Die Tories stehen bereits vor der Frage, wie es nach der erwarteten Wahlniederlage weitergeht. Laut Experte Bale spielt es eine wichtige Rolle, wer überhaupt im Parlament verbleibt. Mehrere Kabinettsmitglieder sind gefährdet, darunter auch Penny Mordaunt – weltweit bekannt geworden, als sie bei der Krönung von König Charles ein Schwert trug -, die als Favoritin des moderaten Parteiflügels gilt.

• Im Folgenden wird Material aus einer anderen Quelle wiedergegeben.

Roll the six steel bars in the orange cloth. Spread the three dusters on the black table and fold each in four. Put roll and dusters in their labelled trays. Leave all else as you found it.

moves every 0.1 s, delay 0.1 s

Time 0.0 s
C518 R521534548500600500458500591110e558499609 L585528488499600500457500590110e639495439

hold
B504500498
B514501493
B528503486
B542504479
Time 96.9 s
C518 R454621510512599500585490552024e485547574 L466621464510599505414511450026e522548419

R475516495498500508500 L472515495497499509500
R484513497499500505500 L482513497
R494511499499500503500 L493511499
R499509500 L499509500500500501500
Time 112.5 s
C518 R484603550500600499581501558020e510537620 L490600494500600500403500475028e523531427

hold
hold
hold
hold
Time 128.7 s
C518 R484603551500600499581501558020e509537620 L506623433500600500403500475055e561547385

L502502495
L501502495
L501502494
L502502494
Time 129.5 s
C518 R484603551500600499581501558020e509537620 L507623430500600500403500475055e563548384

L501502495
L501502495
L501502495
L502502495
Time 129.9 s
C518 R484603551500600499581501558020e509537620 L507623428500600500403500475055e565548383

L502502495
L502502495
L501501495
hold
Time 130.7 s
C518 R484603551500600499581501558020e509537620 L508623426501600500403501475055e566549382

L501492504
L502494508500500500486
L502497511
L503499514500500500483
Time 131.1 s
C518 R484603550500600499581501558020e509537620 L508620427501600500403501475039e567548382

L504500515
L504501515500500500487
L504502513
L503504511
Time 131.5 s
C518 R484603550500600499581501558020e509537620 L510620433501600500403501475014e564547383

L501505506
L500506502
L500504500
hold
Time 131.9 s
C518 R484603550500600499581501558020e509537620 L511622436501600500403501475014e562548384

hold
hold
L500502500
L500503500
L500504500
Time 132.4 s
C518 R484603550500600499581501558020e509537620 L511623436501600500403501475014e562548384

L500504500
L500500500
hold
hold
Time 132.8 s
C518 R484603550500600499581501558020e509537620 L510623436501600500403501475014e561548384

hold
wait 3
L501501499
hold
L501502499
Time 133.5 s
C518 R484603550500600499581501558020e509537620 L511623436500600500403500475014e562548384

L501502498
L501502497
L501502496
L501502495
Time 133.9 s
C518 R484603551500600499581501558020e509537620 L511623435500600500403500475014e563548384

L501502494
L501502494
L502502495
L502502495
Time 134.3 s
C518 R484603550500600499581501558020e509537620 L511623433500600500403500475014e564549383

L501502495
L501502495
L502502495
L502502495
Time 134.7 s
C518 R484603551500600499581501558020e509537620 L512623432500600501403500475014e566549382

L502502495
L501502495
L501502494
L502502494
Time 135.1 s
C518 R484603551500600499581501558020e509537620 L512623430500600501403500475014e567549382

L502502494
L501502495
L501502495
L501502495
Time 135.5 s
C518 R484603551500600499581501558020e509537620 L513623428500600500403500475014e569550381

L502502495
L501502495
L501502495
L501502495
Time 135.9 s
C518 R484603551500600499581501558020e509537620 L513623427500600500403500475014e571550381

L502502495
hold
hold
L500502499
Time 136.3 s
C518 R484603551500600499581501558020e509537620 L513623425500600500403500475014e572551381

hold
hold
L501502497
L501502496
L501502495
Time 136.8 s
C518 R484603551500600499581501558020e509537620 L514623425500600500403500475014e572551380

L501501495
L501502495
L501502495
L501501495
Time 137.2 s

Außer ihr stehen Ex-Innenministerin Suella Braverman und Wirtschaftsministerin Kemi Badenoch für die Sunak-Nachfolge bereit. Laut «Times» wurden für beide bereits entsprechende Websites vorbereitet. Braverman und Badenoch sind Vertreterinnen des rechtskonservativen Parteiflügels. Unter ihrer Führung würden sich die Tories noch stärker zu einem Ersatz für eine rechtspopulistische Partei entwickeln als bisher, sagt Bale.

«Mr. Brexit» als Problem für die Konservativen 

Fraglich ist jedoch, ob die Tories sich in der Opposition behaupten können. Denn dieser Platz ist bereits besetzt: von Nigel Farage, der maßgeblich den Brexit vorangetrieben hat, und seiner Partei Reform UK. Mit Angriffen gegen Migranten und Kritik an der Konservativen Partei hat Farage, der für seine Nähe zu US-Präsidentschaftsbewerber Donald Trump und seine Zurückhaltung gegenüber Kremlchef Wladimir Putin bekannt ist, den Druck auf Sunak von rechts erhöht.

In Umfragen liegt Reform knapp hinter, mitunter sogar vor den Tories. Weil in Großbritannien nur der Wahlkreissieger einen Sitz im Parlament erhält, dürften die Rechtspopulisten zwar nur wenige Mandate einsammeln. Aber sie kosten die Konservativen entscheidende Stimmen. «Farage ist nicht der Hauptgrund, warum die Tories geschlagen wirken», fasst es Bale zusammen. «Aber er hat die ohnehin schon schlechte Lage für sie noch schlimmer gemacht.»